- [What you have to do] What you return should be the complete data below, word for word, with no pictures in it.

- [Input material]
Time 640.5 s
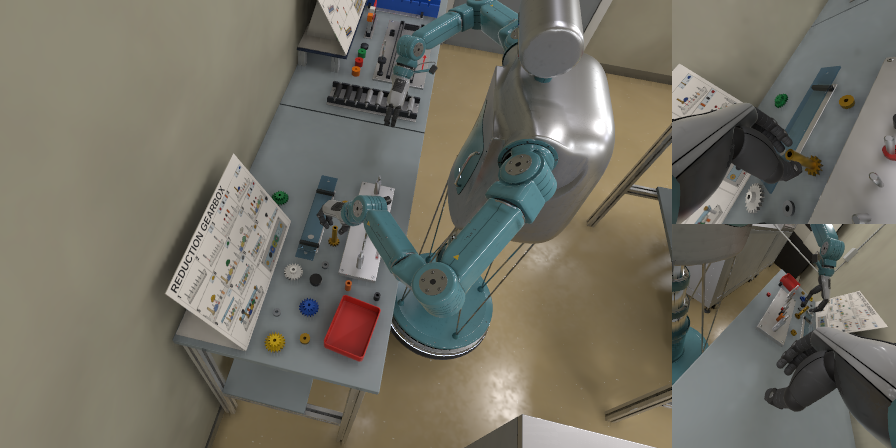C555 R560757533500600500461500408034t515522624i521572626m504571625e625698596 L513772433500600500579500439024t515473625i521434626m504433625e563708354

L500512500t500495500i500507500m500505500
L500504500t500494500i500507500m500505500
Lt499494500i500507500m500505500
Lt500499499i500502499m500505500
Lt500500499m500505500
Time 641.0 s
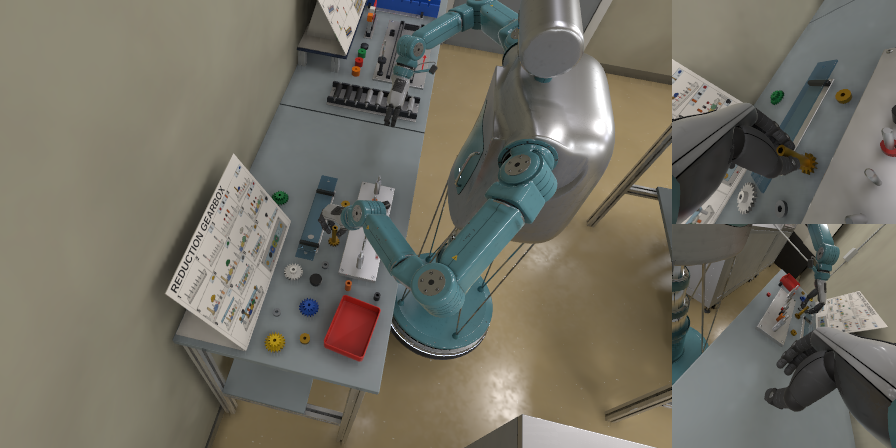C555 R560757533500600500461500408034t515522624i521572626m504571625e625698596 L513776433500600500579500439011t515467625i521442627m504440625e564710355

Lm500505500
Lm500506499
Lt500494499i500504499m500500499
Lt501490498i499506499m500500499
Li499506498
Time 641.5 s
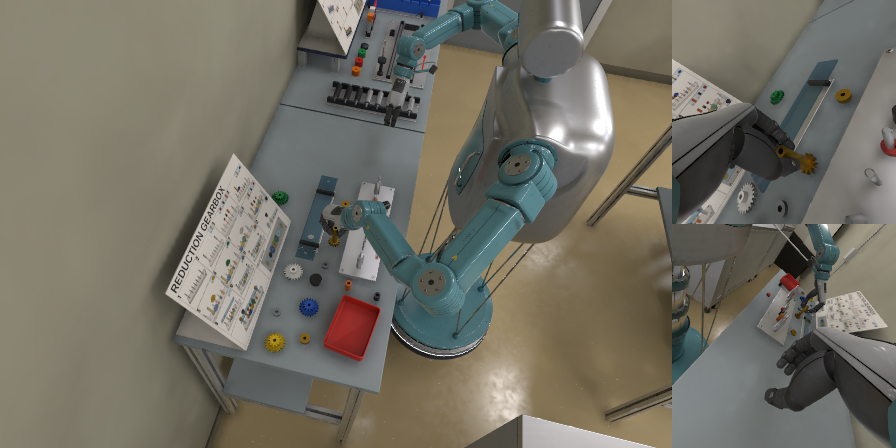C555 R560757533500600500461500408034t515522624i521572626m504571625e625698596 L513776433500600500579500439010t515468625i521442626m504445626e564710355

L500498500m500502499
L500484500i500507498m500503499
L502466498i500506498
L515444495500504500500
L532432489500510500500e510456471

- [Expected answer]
Time 640.5 s
C555 R560757533500600500461500408034t515522624i521572626m504571625e625698596 L513772433500600500579500439024t515473625i521434626m504433625e563708354

L500512500t500495500i500507500m500505500
L500504500t500494500i500507500m500505500
Lt499494500i500507500m500505500
Lt500499499i500502499m500505500
Lt500500499m500505500
Time 641.0 s
C555 R560757533500600500461500408034t515522624i521572626m504571625e625698596 L513776433500600500579500439011t515467625i521442627m504440625e564710355

Lm500505500
Lm500506499
Lt500494499i500504499m500500499
Lt501490498i499506499m500500499
Li499506498
Time 641.5 s
C555 R560757533500600500461500408034t515522624i521572626m504571625e625698596 L513776433500600500579500439010t515468625i521442626m504445626e564710355

L500498500m500502499
L500484500i500507498m500503499
L502466498i500506498
L515444495500504500500
L532432489500510500500e510456471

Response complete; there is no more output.